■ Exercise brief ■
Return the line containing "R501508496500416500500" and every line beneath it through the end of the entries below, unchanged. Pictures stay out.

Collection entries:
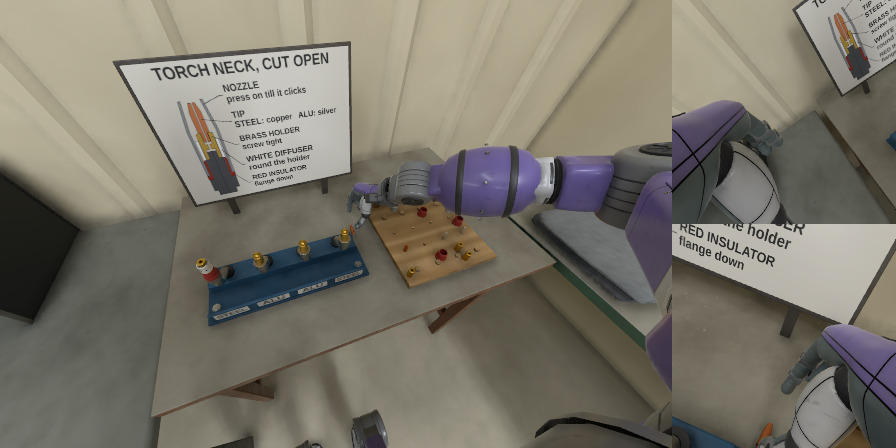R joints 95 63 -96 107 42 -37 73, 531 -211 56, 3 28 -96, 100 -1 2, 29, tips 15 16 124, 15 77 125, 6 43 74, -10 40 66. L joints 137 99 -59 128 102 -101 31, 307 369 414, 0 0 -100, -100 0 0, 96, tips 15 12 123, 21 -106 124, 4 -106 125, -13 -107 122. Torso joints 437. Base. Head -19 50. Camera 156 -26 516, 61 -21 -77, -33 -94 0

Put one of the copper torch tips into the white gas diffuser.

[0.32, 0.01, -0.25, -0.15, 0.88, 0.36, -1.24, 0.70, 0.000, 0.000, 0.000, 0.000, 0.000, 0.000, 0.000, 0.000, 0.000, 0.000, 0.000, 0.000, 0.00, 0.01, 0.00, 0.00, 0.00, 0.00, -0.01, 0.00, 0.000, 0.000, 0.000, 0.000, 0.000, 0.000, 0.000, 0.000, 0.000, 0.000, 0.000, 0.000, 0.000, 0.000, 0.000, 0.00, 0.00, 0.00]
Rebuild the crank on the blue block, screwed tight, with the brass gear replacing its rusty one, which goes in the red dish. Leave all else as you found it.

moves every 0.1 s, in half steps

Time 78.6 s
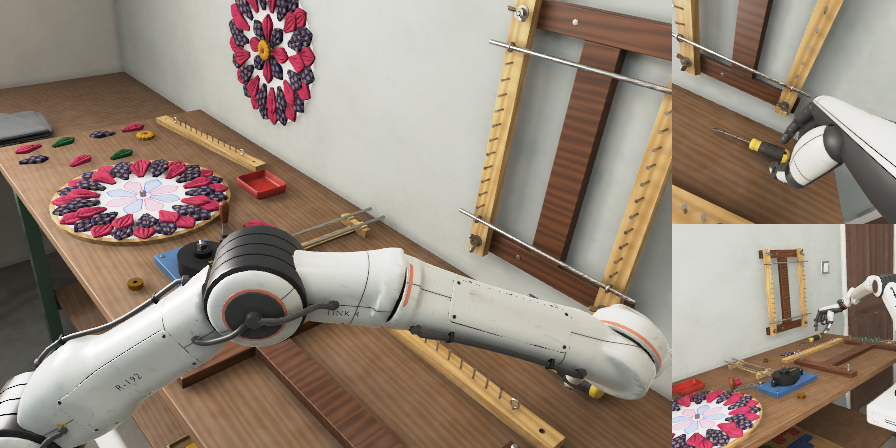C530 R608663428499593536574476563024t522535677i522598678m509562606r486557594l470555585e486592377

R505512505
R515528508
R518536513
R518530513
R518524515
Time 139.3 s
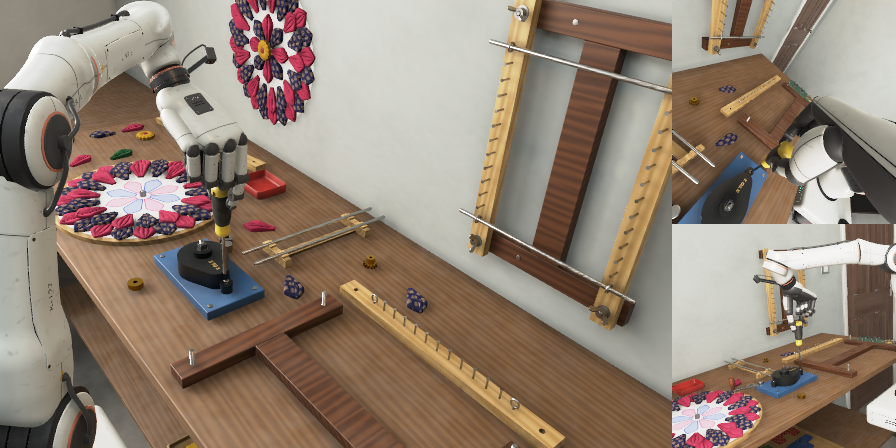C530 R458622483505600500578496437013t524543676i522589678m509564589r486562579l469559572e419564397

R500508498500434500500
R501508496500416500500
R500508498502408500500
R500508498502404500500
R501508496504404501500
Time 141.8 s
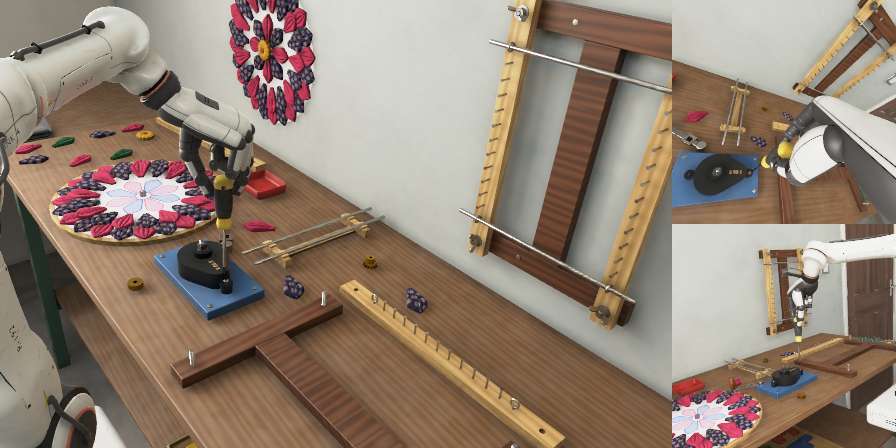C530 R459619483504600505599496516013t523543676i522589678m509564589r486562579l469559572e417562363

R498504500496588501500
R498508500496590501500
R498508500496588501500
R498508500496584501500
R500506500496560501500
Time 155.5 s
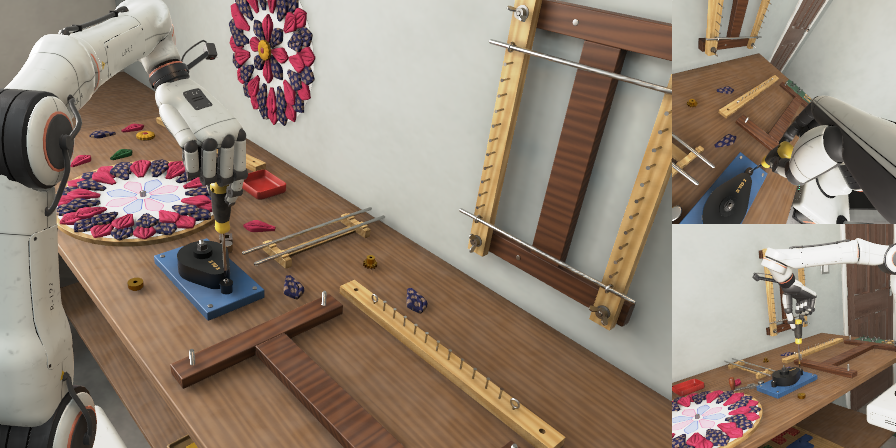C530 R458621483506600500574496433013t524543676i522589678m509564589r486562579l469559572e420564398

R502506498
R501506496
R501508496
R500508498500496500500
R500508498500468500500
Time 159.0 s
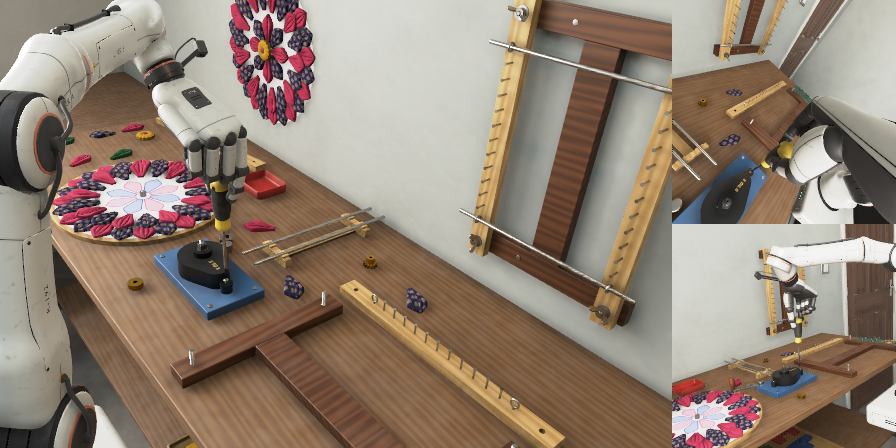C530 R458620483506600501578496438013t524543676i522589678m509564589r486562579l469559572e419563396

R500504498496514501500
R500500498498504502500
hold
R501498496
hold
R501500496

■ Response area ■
R501508496500416500500
R500508498502408500500
R500508498502404500500
R501508496504404501500
Time 141.8 s
C530 R459619483504600505599496516013t523543676i522589678m509564589r486562579l469559572e417562363

R498504500496588501500
R498508500496590501500
R498508500496588501500
R498508500496584501500
R500506500496560501500
Time 155.5 s
C530 R458621483506600500574496433013t524543676i522589678m509564589r486562579l469559572e420564398

R502506498
R501506496
R501508496
R500508498500496500500
R500508498500468500500
Time 159.0 s
C530 R458620483506600501578496438013t524543676i522589678m509564589r486562579l469559572e419563396

R500504498496514501500
R500500498498504502500
hold
R501498496
hold
R501500496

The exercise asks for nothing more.